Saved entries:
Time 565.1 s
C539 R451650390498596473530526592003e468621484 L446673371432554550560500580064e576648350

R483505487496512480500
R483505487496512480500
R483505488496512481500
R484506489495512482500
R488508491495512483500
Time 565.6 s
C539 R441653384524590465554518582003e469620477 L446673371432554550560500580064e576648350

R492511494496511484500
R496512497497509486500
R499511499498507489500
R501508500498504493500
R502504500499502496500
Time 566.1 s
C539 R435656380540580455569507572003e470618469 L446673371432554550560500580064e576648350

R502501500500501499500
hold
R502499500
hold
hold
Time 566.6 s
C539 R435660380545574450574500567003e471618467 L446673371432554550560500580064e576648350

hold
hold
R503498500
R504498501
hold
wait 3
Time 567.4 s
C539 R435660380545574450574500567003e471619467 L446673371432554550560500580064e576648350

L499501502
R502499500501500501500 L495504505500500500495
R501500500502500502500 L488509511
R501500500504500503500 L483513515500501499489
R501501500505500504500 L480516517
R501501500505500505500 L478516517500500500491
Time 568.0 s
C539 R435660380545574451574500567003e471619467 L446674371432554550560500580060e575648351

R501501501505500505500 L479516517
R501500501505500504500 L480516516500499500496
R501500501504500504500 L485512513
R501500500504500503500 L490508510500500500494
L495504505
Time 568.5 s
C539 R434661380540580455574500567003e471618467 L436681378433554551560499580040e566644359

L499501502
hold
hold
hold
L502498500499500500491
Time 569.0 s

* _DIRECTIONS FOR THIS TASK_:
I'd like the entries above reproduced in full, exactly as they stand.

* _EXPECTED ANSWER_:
Time 565.1 s
C539 R451650390498596473530526592003e468621484 L446673371432554550560500580064e576648350

R483505487496512480500
R483505487496512480500
R483505488496512481500
R484506489495512482500
R488508491495512483500
Time 565.6 s
C539 R441653384524590465554518582003e469620477 L446673371432554550560500580064e576648350

R492511494496511484500
R496512497497509486500
R499511499498507489500
R501508500498504493500
R502504500499502496500
Time 566.1 s
C539 R435656380540580455569507572003e470618469 L446673371432554550560500580064e576648350

R502501500500501499500
hold
R502499500
hold
hold
Time 566.6 s
C539 R435660380545574450574500567003e471618467 L446673371432554550560500580064e576648350

hold
hold
R503498500
R504498501
hold
wait 3
Time 567.4 s
C539 R435660380545574450574500567003e471619467 L446673371432554550560500580064e576648350

L499501502
R502499500501500501500 L495504505500500500495
R501500500502500502500 L488509511
R501500500504500503500 L483513515500501499489
R501501500505500504500 L480516517
R501501500505500505500 L478516517500500500491
Time 568.0 s
C539 R435660380545574451574500567003e471619467 L446674371432554550560500580060e575648351

R501501501505500505500 L479516517
R501500501505500504500 L480516516500499500496
R501500501504500504500 L485512513
R501500500504500503500 L490508510500500500494
L495504505
Time 568.5 s
C539 R434661380540580455574500567003e471618467 L436681378433554551560499580040e566644359

L499501502
hold
hold
hold
L502498500499500500491
Time 569.0 s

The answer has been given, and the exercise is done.